The new Privatization Authority replaces the former Privatization Commission as the implementing agency.
- •It will identify, value, and execute divestitures. The Authority will also be a corporate body with power to sue, hold property, and enter contracts.
- •Its board will include a presidentially appointed chairperson, the Principal Secretary in charge of Privatization, the Attorney General or representative, six independent professionals, and the Managing Director as an ex-officio member. Members serve three-year terms, renewable once.
Eight-Year Programme and Sale Procedures
The Cabinet Secretary for the National Treasury will prepare a rolling Privatization Programme, valid for eight years and subject to Cabinet and parliamentary approval within 60 days.
- •The programme will list all public entities for sale, explain the rationale, estimate revenues, and show benefits to the economy.
- •It must be developed through consultation with employees, experts, and the public.
- •Once gazetted, it becomes binding and can only be amended through the same process.

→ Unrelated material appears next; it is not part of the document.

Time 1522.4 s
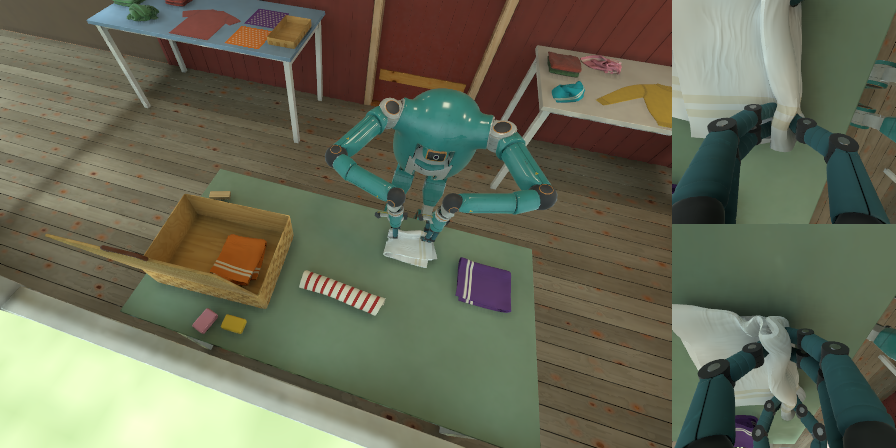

Privatization will take place through four methods: initial public offerings, public tenders, pre-emptive rights, or other Cabinet-approved methods. Every sale must include an independent valuation.
Implementation will be managed by a Steering Committee made up of Treasury and line-ministry officials and two Authority board members.

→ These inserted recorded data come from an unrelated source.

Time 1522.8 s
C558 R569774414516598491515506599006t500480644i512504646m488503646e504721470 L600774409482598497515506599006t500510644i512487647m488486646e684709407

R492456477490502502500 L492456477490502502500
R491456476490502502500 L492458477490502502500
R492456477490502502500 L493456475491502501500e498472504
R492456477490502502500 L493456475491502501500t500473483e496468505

- •Once an entity is gazetted for sale, it cannot sell or acquire assets or incur major liabilities without Treasury approval.
- •It also cannot extend credit to buyers.
Investor participation is open to both local and foreign investors, but the Treasury may set minimum Kenyan ownership levels. Government-owned corporations are barred from buying state assets, except for pension or insurance funds investing for members.
Exemptions, Oversight, and Proceeds
The Act excludes several types of transactions from its scope.
- •It does not apply to secondary market share sales, rights issues, internal reorganizations that dilute public ownership, sales by pension or insurance funds, or divestitures by government-linked corporations where state ownership is below 50 percent.
- •County governments are also exempt.
All proceeds from government share sales must be deposited in the Consolidated Fund.
- •If a public entity sells its shares, proceeds must first be held in an interest-bearing account and transferred to the Fund within 90 days.
- •The Authority must keep full records of every privatization and submit annual reports to the Treasury within three months of the financial year’s end.
- •The Treasury must table the report in Parliament.
Appeals, Penalties, and Institutional Transition
The law also creates a Privatization Appeals Board to resolve disputes.
- •Reviews must be filed within 15 days of a decision, and appeals resolved within 30 days.
- •The Board can annul a transaction, order a repeat process, or award costs. Final appeals go to the High Court.
The law enforces confidentiality of information and introduces penalties of up to KSh 5 million or five years in prison for falsified valuations, insider leaks, or misleading disclosures.
It also repeals the Privatization Act 2005, transferring all assets, liabilities, and staff of the former Commission to the new Authority.
- •Ongoing privatizations listed under Gazette Notice No. 8739 of 2009 will continue under the new framework.
- •By creating a professional agency, enforcing valuations, and embedding disclosure, the Privatization Act 2025 establishes Kenya’s first fully rule-based privatization system.
- •It positions asset sales as a structured policy instrument for fiscal discipline, investor confidence, and market growth.